Sam and Colby drive into shot, then both get out of the car to check the oil. A figure wearing a black balaclava grabs Colby, put a bag over his head, tapes up his hands and dumps him in the boot of the car, all with Sam's help. The pair take him to a rooftop, where the bag is removed, and Pepper - the masked attacker - shoots Colby in the head with a fake gun. The visual references to Isis are hard to ignore:  

Photo: Sam Pepper via YouTube

What follows is a genuinely disturbing thirty seconds in which Colby screams and cries, eventually drowned out and replaced in the video's edit by tinkly piano music. Finally, Sam stands up and reveals he isn't dead. 

YouTubers responded angrily to the prank. Commenters called it "cruel" and seemed genuinely distressed by Colby's experience. The video's approval ratings, represented by thumbs up and thumbs down, are a good indication of audience reaction: 

So what happens if Pepper doesn't remove the video within 24 hours? Gabriella Coleman, author of Hacker, Hoaxer, Whistleblower, Spy: The Many Faces of Anonymous told me that "[@TheAnonMessage] has earned the wrath of Anonymous for acting irresponsibly" in the past (most notably, the user launched an attack on the wrong Ferguson police officer), and isn't part of the main Anonymous group. However, this doesn't mean the user couldn't attack Sam's channel or website. Either way, @TheAnonMessage has leapt on the coattails of a controversy that seems to have caught the imagination of large swathes of social media.

From Pepper's own point of view, though, it's easy to see why the whole furore is a little mystifying. His entire empire is founded on pushing boundaries of acceptability, and no one involved in this particular prank is angry - the video includes an epilogue where he chats to Sam and Colby, and Sam grins and exclaims "that was crazy!".

There's a parallel with the comedian Daniel O'Reilly (also known by his persona Dapper Laughs) here: both are young male entertainers who built an online audience through pushing the envelope with humour and pranks, and are then a bit shocked when they cross an invisible line and are lambasted for behaviour not dissimilar to the actions that earned them followers in the first place. 

Pepper, like Dapper, has been accused of misogyny, and even sexual harassment in his videos - he removed one, "Fake Hand Pinch Prank", which involved grabbing women in public using a fake hand, following online outcry.

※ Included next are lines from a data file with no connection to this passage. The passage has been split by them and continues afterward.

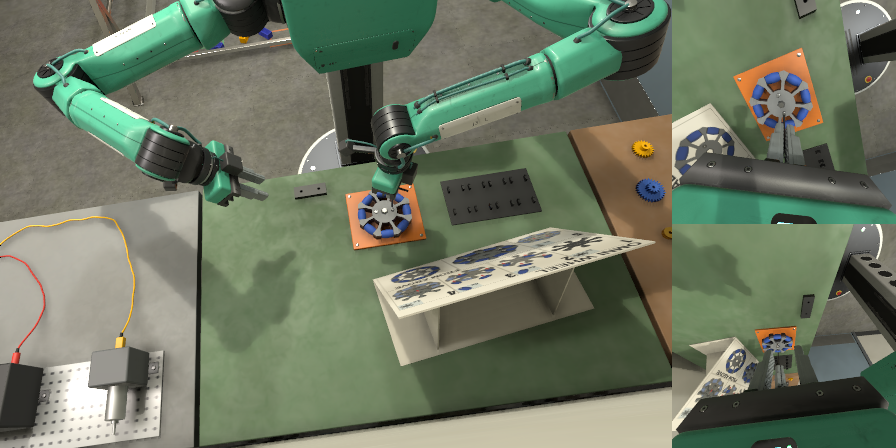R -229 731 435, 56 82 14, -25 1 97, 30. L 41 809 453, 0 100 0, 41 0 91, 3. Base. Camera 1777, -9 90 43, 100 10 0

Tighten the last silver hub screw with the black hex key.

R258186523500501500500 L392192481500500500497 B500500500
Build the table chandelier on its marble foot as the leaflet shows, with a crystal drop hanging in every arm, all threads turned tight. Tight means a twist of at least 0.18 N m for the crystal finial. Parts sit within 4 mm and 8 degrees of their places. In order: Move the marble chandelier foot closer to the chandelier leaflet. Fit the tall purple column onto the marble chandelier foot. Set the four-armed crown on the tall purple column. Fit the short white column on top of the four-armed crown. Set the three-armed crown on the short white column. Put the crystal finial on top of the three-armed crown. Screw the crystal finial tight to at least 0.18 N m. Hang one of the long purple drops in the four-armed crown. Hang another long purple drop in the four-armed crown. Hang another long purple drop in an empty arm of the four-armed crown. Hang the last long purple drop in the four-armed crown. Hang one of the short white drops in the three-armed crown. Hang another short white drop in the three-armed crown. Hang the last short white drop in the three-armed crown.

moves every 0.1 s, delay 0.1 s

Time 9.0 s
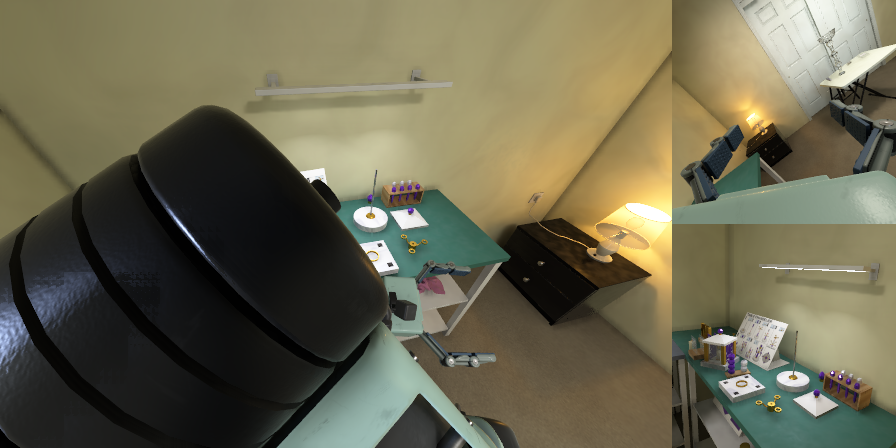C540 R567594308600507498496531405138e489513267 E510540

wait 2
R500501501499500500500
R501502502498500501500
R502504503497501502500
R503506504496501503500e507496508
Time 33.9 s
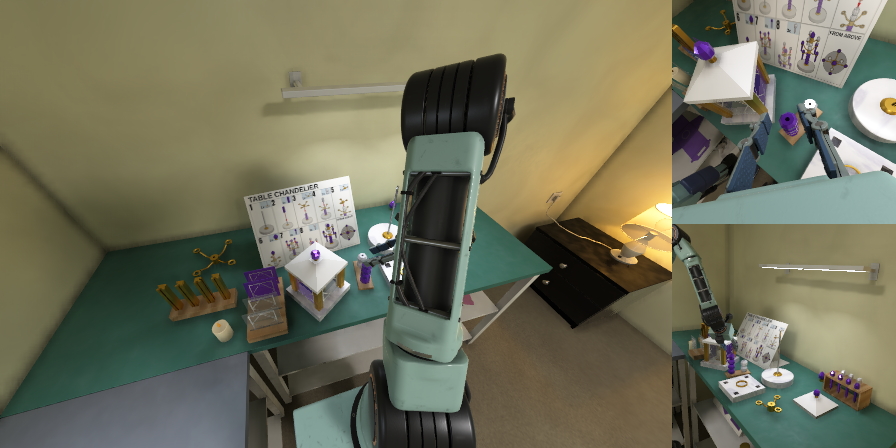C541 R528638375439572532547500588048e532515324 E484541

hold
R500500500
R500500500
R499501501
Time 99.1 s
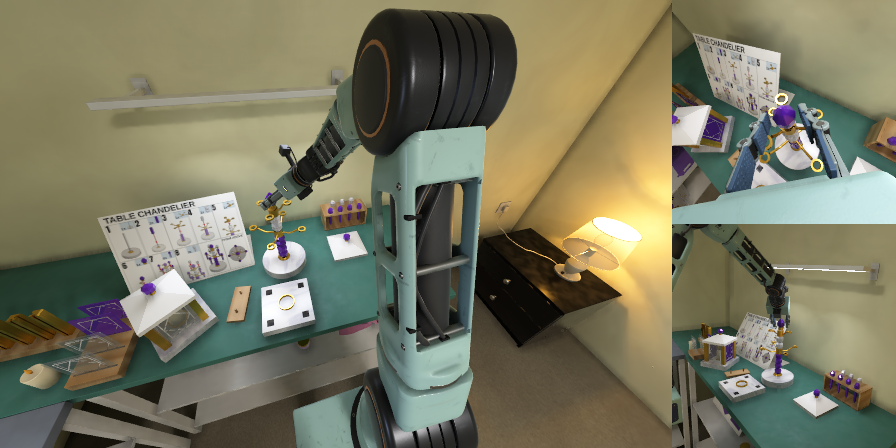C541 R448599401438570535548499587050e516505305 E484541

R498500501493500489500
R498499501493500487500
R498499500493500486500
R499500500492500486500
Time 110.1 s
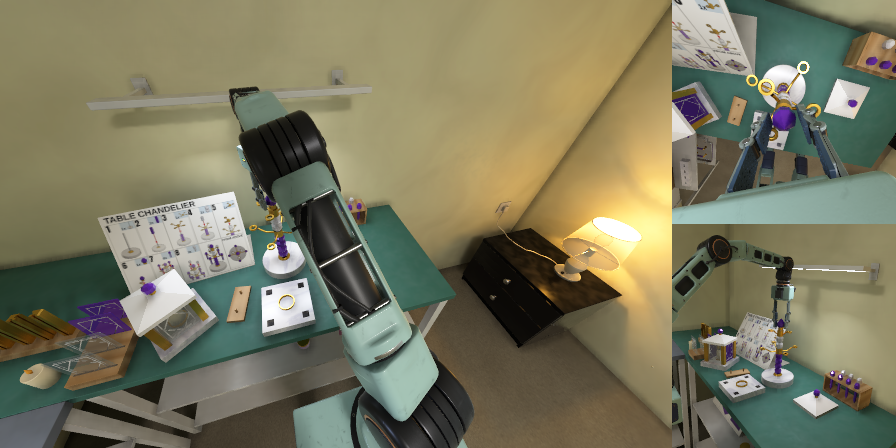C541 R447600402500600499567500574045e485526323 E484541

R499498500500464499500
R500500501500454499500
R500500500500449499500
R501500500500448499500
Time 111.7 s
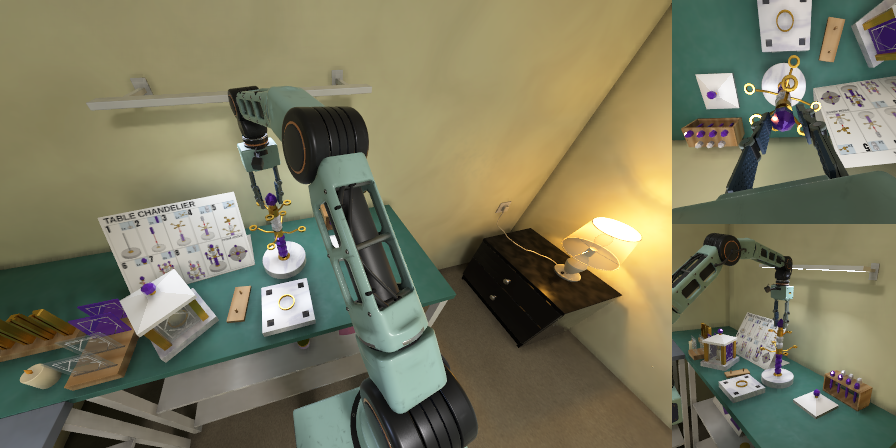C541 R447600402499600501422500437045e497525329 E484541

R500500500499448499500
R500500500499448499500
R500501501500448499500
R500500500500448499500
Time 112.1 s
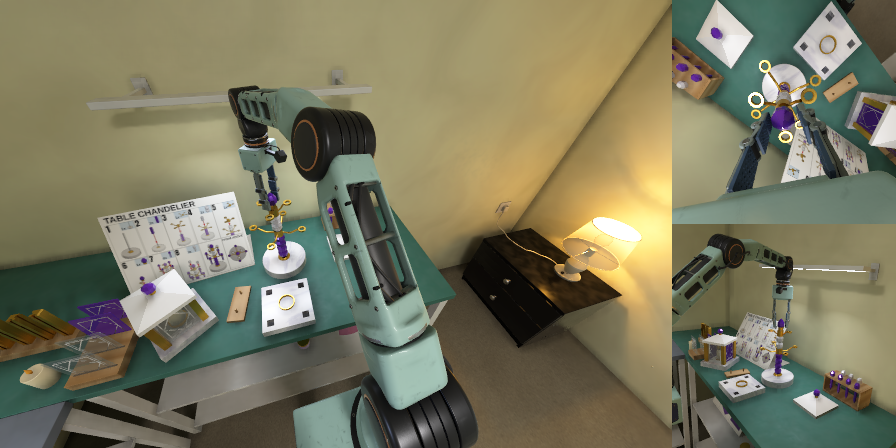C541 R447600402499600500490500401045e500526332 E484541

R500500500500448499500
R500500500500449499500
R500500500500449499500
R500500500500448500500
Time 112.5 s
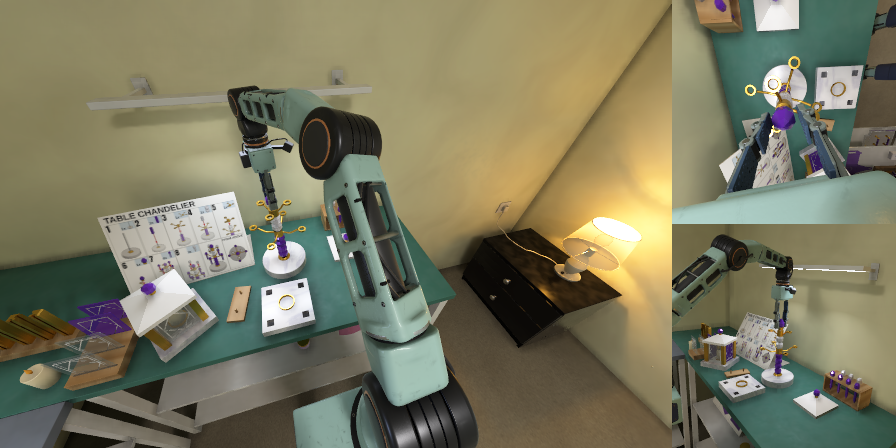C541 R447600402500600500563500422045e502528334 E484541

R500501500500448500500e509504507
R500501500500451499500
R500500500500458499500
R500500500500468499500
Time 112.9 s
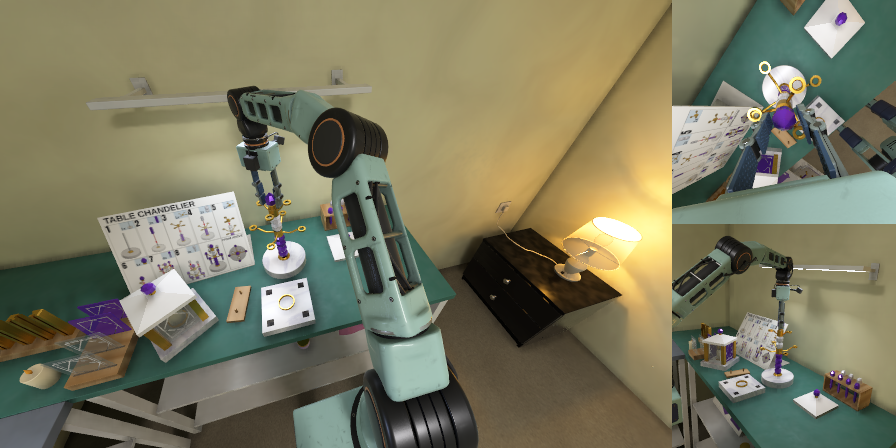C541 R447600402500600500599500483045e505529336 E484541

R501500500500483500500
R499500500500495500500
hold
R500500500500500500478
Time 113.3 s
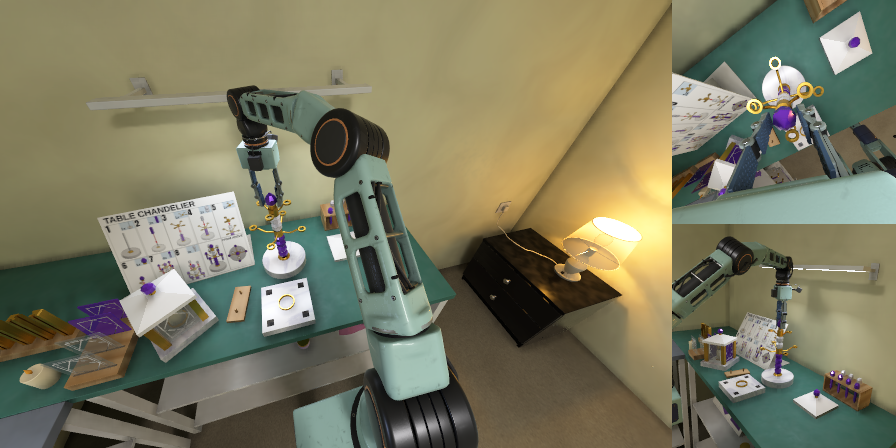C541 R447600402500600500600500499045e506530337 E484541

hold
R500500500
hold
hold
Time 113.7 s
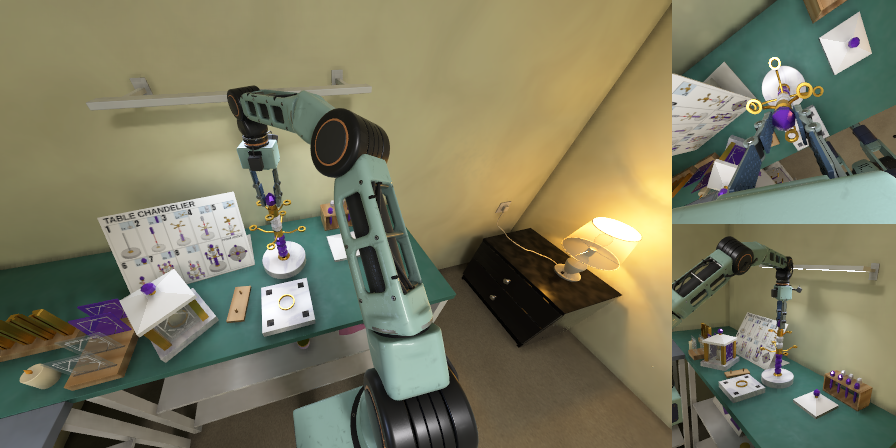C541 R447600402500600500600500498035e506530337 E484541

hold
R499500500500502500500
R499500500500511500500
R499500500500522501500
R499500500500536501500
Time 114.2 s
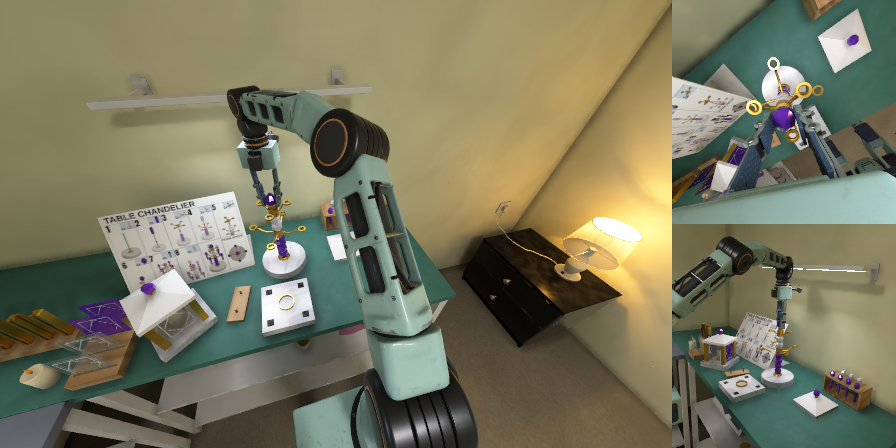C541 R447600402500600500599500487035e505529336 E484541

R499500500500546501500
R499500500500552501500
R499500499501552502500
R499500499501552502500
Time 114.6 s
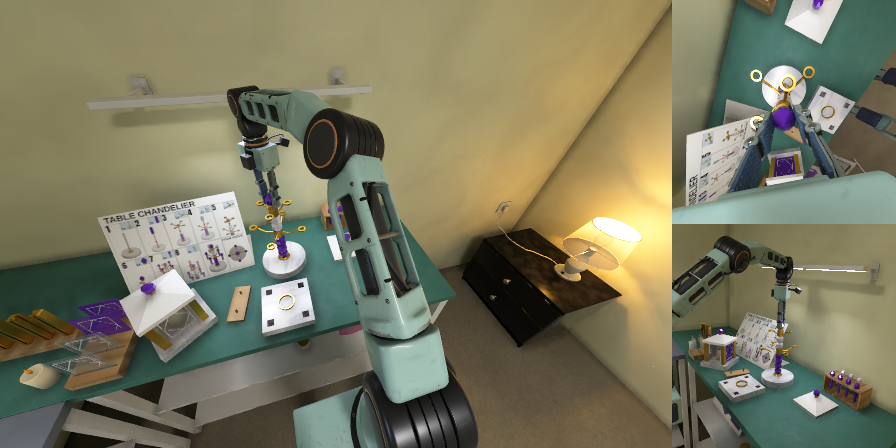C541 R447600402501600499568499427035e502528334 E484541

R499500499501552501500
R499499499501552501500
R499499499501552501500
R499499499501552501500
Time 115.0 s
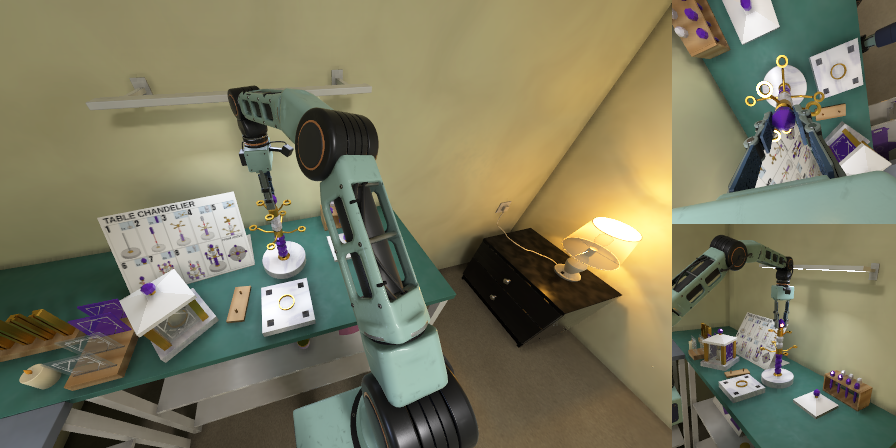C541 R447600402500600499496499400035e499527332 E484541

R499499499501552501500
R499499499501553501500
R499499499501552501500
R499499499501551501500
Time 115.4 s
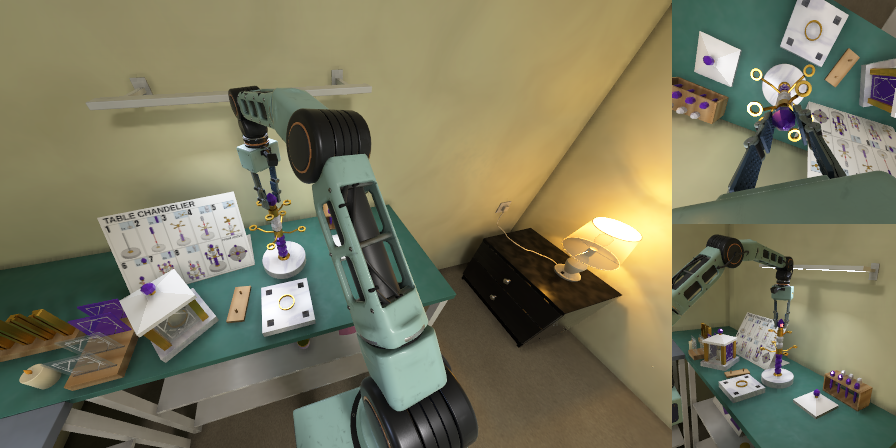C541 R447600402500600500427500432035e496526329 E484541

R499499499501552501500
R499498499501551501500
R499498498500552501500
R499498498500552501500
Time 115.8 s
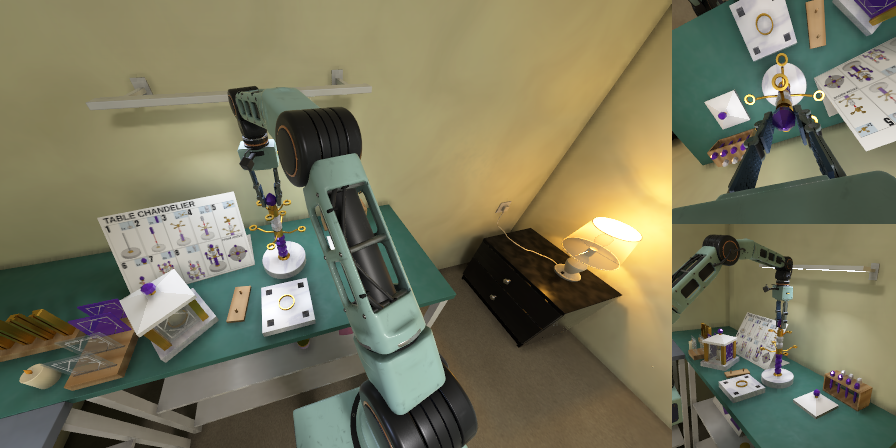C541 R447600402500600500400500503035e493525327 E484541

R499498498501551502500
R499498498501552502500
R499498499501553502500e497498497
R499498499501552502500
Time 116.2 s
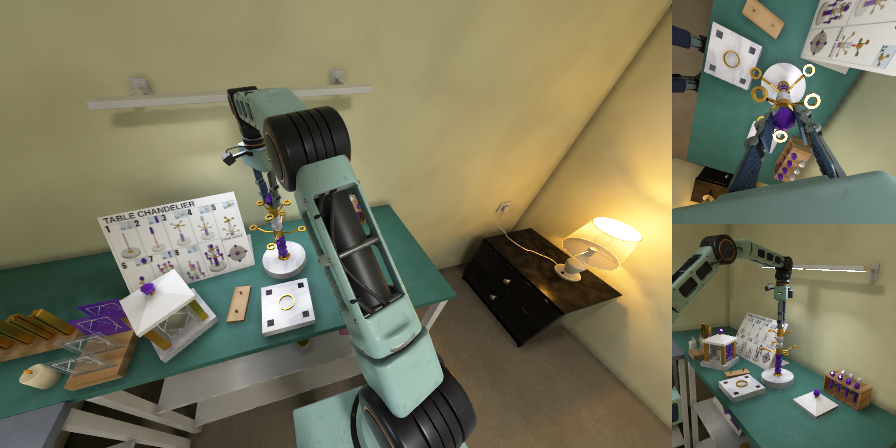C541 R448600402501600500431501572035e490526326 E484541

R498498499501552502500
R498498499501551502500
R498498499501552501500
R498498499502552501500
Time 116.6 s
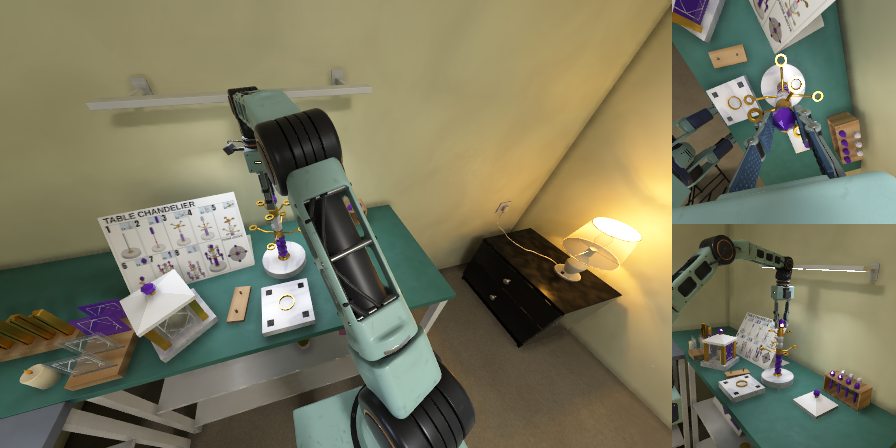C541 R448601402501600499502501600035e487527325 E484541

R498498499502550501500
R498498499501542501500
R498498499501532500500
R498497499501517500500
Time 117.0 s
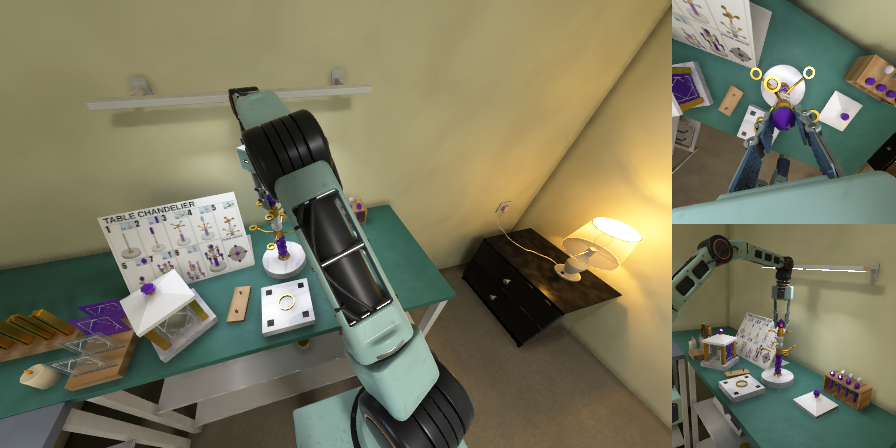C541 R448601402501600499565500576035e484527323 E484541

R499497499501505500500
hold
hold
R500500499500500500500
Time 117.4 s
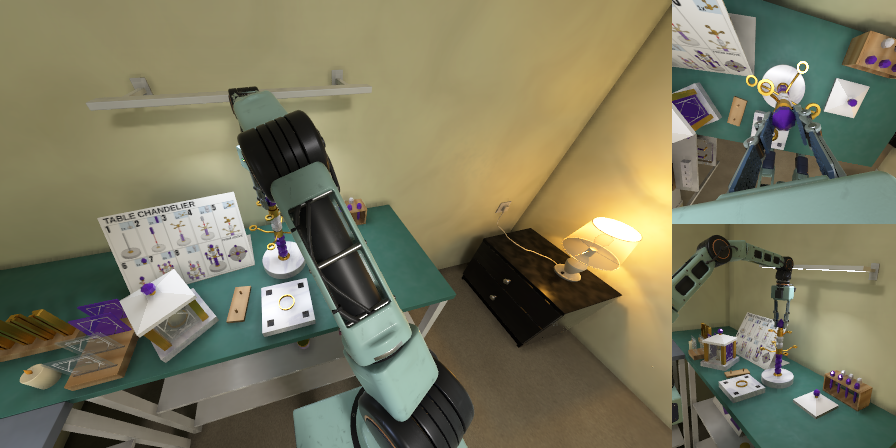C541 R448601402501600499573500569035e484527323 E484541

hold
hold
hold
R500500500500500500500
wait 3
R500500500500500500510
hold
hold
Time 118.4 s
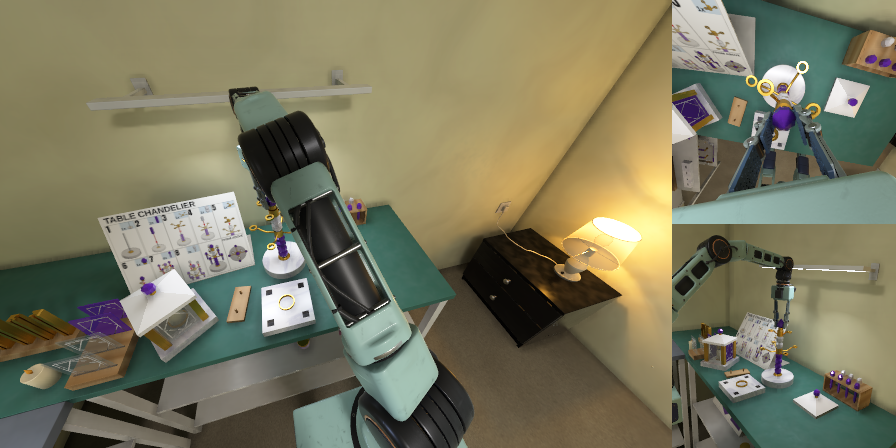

Yet one of his most watched videos is "How to Make Out with Strangers”, in which he approaches random women in Miami, says things like “I’m seeing which beautiful girls would like to make out…with me,” and kisses them. The video received none of the same criticism, and earned him over 17 million views. You can see why he might not be getting the message. 

The difference between the two videos lies, of course, in consent, as Pepper at least pretends to ask the women's permission in the Miami video. Yet as YouTuber Laci Green gently points out in an open letter to Pepper written at the time: "You pressure women on camera to make out with you - again, many of whom are visibly uncool with it. Confused and caught off guard, they painfully follow through with your requests, clearly uncomfortable."

What's clear is that the internet is still trying to figure out what is acceptable in the realm of humour. Internet-friendly humour tends to be slapstick, brash, irrelevant, and involve making fun of gormless members of the public. But pushed to extremes - the extremes which can seem necessary to make a name for yourself in the saturated vlogger market - these gags can easily turn nasty. 

Barbara Speed is a technology and digital culture writer at the New Statesman and a staff writer at CityMetric.